Speech Processing by Computer






In this lab session we will test an isolated-word, template based recogniser on a relatively easy vocabulary, but with the problem of multiple speakers.


1.                  Vocabulary design and capture


a.       Design a vocabulary of about 20 words.  Choose words with a variety of segmental structure and length: place names or animal names for example.  Add in a few minimal pairs.


b.      Use the 'learn' script to record each student saying each word in isolation.  When asked to type in the word use the format <word>.<initials>, e.g. "cat.mh".  This way we can keep track over which templates the system uses to recognise unknown words. 


2.                  Testing


a.       Use the 'recog' script to test out the system's performance.  Test with 10 of the vocabulary words chosen randomly by each student.  Record the number of correct responses and the confusions.  Which words are most often confused?  Could you have predicted this?  Does the system tend to use templates spoken by the same speaker?

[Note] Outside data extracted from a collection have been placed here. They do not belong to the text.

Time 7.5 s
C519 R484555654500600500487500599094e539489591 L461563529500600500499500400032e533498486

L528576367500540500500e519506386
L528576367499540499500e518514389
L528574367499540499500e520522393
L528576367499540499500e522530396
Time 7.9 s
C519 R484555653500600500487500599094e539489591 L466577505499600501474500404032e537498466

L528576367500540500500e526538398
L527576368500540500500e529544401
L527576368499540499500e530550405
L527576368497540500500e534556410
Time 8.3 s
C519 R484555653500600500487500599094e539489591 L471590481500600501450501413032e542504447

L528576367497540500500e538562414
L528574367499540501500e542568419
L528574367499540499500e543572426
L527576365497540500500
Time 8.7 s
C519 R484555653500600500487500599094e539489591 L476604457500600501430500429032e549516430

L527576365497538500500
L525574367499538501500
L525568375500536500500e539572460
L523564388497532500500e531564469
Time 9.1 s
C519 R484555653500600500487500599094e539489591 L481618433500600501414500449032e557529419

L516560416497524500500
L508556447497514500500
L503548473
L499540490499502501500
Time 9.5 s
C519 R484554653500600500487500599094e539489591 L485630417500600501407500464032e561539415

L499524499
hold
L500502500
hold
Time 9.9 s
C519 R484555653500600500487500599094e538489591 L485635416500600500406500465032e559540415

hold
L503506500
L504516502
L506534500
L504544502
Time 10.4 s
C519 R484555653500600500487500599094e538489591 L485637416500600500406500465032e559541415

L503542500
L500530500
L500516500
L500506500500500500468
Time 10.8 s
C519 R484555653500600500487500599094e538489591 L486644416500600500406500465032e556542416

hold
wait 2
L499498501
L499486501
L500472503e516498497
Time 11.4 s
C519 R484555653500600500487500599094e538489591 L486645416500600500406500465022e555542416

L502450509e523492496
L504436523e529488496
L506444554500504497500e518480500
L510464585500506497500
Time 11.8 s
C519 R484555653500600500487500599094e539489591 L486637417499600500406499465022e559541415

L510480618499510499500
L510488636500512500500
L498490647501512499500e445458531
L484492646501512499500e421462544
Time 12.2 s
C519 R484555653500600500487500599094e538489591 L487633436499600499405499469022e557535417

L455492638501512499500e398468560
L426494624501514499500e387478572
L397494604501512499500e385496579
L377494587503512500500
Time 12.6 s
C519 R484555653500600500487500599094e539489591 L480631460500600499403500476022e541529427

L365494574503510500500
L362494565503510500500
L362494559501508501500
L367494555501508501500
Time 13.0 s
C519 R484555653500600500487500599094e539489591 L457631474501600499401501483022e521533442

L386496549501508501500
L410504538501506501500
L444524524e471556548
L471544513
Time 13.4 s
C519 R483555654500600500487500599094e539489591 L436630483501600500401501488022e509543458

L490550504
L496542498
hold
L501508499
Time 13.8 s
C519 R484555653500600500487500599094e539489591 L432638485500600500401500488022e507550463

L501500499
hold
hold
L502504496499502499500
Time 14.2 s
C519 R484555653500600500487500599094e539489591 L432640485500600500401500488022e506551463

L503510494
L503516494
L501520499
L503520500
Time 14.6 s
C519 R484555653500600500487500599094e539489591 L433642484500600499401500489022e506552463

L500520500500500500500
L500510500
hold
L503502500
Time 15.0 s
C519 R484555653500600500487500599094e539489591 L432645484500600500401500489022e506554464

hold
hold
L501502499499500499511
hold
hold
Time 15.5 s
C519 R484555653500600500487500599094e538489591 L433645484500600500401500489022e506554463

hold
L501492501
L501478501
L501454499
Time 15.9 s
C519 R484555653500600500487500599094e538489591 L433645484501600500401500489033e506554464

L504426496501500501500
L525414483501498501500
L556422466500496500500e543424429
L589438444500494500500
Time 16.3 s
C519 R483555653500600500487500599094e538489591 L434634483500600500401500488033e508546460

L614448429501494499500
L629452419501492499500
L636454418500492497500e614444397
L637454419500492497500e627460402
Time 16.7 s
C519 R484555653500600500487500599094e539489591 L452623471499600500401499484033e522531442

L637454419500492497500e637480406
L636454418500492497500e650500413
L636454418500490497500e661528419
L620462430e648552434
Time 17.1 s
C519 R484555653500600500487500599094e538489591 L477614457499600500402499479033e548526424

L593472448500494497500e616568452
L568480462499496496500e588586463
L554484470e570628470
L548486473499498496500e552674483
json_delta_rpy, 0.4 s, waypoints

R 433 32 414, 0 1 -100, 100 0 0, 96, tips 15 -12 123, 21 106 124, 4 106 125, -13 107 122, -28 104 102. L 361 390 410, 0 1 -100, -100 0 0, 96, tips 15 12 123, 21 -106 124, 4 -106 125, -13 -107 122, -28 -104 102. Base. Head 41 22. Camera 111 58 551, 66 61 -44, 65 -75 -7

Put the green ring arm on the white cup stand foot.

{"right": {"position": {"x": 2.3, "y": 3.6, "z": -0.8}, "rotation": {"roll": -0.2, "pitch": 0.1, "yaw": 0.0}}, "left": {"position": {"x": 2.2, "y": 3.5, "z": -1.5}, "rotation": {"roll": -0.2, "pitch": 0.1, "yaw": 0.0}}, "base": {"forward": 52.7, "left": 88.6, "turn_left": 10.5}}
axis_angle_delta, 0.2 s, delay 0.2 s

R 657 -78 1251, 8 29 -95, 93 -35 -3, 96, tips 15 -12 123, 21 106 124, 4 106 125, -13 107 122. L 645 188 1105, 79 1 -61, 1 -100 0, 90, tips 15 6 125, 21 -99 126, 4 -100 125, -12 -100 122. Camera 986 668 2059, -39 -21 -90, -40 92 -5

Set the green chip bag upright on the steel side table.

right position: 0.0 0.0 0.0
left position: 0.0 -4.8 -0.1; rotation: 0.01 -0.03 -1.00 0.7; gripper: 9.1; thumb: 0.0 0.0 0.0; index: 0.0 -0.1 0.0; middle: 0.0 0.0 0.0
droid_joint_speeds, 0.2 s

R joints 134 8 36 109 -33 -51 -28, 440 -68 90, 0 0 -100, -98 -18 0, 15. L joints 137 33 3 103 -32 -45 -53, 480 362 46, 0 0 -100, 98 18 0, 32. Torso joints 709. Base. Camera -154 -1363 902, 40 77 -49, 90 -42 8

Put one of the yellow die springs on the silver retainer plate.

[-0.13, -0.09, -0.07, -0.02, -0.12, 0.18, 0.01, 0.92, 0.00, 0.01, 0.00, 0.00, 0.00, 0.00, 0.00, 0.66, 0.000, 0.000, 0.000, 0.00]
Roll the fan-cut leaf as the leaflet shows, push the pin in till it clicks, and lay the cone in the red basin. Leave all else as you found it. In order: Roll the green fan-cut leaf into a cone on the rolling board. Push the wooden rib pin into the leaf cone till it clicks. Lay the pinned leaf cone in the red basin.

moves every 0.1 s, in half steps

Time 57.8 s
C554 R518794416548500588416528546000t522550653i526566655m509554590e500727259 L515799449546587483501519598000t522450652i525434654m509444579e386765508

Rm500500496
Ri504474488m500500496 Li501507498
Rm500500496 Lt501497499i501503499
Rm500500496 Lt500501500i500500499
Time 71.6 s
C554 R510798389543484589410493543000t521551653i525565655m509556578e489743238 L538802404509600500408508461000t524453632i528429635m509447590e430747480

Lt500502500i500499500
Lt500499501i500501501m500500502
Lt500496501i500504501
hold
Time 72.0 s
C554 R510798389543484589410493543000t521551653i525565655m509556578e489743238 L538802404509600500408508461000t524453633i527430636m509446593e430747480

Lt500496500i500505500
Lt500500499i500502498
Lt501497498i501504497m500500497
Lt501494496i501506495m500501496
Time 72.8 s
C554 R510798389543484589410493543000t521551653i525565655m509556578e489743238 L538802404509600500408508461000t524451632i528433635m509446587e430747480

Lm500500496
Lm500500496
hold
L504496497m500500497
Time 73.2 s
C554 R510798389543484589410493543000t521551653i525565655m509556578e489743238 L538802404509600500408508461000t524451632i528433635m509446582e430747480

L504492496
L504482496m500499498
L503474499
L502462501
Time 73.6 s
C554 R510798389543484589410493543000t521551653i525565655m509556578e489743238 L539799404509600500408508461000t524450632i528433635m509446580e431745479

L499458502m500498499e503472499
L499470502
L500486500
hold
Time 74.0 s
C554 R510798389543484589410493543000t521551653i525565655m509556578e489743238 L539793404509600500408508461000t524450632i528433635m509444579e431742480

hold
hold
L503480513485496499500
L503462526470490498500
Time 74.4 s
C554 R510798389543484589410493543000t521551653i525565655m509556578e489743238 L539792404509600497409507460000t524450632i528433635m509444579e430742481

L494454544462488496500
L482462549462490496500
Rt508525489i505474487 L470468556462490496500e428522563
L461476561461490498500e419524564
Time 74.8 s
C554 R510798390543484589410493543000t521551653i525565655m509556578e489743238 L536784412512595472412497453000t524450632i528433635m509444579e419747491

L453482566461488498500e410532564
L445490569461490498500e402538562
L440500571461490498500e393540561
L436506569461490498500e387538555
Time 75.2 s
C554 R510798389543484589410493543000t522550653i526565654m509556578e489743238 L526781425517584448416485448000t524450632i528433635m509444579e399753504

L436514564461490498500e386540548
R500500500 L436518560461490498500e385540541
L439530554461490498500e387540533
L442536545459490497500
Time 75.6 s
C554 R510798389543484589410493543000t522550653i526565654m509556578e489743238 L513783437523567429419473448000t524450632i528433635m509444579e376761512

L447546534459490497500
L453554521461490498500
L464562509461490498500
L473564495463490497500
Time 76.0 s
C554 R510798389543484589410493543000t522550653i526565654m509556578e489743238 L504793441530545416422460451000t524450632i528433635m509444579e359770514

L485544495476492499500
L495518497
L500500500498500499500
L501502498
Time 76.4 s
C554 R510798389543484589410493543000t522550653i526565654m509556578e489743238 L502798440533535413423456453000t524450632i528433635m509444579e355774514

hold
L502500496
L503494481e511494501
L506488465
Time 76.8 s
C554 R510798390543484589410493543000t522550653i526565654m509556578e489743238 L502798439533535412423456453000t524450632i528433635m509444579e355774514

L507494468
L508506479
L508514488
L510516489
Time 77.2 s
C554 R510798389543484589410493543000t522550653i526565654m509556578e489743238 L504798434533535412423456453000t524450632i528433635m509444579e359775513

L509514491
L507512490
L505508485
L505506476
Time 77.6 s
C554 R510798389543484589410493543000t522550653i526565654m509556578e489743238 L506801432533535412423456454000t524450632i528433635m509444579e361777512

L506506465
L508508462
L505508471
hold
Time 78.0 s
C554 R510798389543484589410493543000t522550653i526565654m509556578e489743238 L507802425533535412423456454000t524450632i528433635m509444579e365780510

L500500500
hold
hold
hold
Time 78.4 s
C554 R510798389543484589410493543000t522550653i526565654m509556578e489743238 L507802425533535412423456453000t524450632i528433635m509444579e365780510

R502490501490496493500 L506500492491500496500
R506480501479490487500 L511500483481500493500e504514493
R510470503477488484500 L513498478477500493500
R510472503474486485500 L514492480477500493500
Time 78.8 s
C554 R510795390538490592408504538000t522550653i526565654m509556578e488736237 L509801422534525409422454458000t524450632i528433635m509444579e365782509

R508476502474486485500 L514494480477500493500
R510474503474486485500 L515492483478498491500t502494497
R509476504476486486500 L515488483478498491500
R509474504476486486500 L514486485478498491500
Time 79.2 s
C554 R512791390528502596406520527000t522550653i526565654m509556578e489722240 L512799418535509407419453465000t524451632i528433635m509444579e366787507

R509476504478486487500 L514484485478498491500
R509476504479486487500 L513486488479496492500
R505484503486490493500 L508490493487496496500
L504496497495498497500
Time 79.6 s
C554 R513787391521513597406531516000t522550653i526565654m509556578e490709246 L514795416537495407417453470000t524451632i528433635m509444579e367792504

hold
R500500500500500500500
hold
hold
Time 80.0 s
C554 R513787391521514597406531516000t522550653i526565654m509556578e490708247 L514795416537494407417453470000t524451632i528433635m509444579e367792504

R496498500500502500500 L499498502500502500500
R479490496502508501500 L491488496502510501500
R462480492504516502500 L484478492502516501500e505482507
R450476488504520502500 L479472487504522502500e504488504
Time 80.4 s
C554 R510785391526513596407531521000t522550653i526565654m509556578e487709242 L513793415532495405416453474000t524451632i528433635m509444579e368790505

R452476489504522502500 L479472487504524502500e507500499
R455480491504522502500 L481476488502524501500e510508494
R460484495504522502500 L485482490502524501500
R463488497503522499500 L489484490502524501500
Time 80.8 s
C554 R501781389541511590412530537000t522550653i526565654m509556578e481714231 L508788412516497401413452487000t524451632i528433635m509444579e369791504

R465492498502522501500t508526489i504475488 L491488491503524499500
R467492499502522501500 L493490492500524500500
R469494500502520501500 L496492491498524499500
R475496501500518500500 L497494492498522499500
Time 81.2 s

3.                  Internals


a.       Use the 'recog2' script to display the table of best-matched distances to an input.  Try out some vocabulary words and investigate the relative size of the smallest distances for the correct and first incorrect answer.  Can you see any pattern in the ordering of scores?


4.                  Architecture


a.       Sketch a schematic diagram of the components of the recogniser.  Look inside the scripts learn.bat and recog.bat to see how they work.


b.      What do you think are the problems associated with extending this system to 100, and to 100,000 words?